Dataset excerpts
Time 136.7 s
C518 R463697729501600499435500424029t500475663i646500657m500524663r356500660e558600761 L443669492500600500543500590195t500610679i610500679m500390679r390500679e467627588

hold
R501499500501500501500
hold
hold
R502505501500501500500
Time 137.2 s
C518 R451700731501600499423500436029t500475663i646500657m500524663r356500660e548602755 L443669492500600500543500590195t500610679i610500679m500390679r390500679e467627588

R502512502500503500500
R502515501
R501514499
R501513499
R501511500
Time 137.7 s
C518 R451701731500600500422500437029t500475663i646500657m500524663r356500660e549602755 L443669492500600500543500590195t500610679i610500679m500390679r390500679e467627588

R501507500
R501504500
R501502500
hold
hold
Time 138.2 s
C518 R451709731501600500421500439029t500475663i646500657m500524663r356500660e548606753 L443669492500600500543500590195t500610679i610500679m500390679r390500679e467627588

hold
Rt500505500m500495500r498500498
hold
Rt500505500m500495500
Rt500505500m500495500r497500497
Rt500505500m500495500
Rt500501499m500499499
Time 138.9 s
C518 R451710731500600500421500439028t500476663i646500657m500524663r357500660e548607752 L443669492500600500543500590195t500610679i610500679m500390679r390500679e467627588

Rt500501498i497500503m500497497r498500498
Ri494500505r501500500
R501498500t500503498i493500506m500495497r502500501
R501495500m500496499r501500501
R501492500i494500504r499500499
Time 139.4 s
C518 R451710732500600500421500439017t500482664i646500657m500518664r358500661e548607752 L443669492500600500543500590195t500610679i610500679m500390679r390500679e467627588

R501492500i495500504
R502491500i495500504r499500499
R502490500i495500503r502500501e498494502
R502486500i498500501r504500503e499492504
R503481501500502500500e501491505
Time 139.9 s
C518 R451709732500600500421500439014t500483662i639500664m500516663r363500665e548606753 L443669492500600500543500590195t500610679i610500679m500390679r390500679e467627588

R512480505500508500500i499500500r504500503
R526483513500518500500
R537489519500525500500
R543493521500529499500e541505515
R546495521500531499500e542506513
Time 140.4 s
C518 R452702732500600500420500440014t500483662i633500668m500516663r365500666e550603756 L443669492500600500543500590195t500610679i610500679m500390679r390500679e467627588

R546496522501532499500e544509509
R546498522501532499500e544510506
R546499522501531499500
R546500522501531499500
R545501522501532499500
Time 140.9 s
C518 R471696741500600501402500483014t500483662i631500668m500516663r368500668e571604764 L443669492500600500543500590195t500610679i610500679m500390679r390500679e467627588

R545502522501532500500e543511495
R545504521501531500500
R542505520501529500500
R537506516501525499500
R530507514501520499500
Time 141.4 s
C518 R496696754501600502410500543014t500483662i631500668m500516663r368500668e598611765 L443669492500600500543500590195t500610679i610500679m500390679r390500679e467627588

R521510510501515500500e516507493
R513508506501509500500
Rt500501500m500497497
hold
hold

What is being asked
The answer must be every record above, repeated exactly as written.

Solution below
Time 136.7 s
C518 R463697729501600499435500424029t500475663i646500657m500524663r356500660e558600761 L443669492500600500543500590195t500610679i610500679m500390679r390500679e467627588

hold
R501499500501500501500
hold
hold
R502505501500501500500
Time 137.2 s
C518 R451700731501600499423500436029t500475663i646500657m500524663r356500660e548602755 L443669492500600500543500590195t500610679i610500679m500390679r390500679e467627588

R502512502500503500500
R502515501
R501514499
R501513499
R501511500
Time 137.7 s
C518 R451701731500600500422500437029t500475663i646500657m500524663r356500660e549602755 L443669492500600500543500590195t500610679i610500679m500390679r390500679e467627588

R501507500
R501504500
R501502500
hold
hold
Time 138.2 s
C518 R451709731501600500421500439029t500475663i646500657m500524663r356500660e548606753 L443669492500600500543500590195t500610679i610500679m500390679r390500679e467627588

hold
Rt500505500m500495500r498500498
hold
Rt500505500m500495500
Rt500505500m500495500r497500497
Rt500505500m500495500
Rt500501499m500499499
Time 138.9 s
C518 R451710731500600500421500439028t500476663i646500657m500524663r357500660e548607752 L443669492500600500543500590195t500610679i610500679m500390679r390500679e467627588

Rt500501498i497500503m500497497r498500498
Ri494500505r501500500
R501498500t500503498i493500506m500495497r502500501
R501495500m500496499r501500501
R501492500i494500504r499500499
Time 139.4 s
C518 R451710732500600500421500439017t500482664i646500657m500518664r358500661e548607752 L443669492500600500543500590195t500610679i610500679m500390679r390500679e467627588

R501492500i495500504
R502491500i495500504r499500499
R502490500i495500503r502500501e498494502
R502486500i498500501r504500503e499492504
R503481501500502500500e501491505
Time 139.9 s
C518 R451709732500600500421500439014t500483662i639500664m500516663r363500665e548606753 L443669492500600500543500590195t500610679i610500679m500390679r390500679e467627588

R512480505500508500500i499500500r504500503
R526483513500518500500
R537489519500525500500
R543493521500529499500e541505515
R546495521500531499500e542506513
Time 140.4 s
C518 R452702732500600500420500440014t500483662i633500668m500516663r365500666e550603756 L443669492500600500543500590195t500610679i610500679m500390679r390500679e467627588

R546496522501532499500e544509509
R546498522501532499500e544510506
R546499522501531499500
R546500522501531499500
R545501522501532499500
Time 140.9 s
C518 R471696741500600501402500483014t500483662i631500668m500516663r368500668e571604764 L443669492500600500543500590195t500610679i610500679m500390679r390500679e467627588

R545502522501532500500e543511495
R545504521501531500500
R542505520501529500500
R537506516501525499500
R530507514501520499500
Time 141.4 s
C518 R496696754501600502410500543014t500483662i631500668m500516663r368500668e598611765 L443669492500600500543500590195t500610679i610500679m500390679r390500679e467627588

R521510510501515500500e516507493
R513508506501509500500
Rt500501500m500497497
hold
hold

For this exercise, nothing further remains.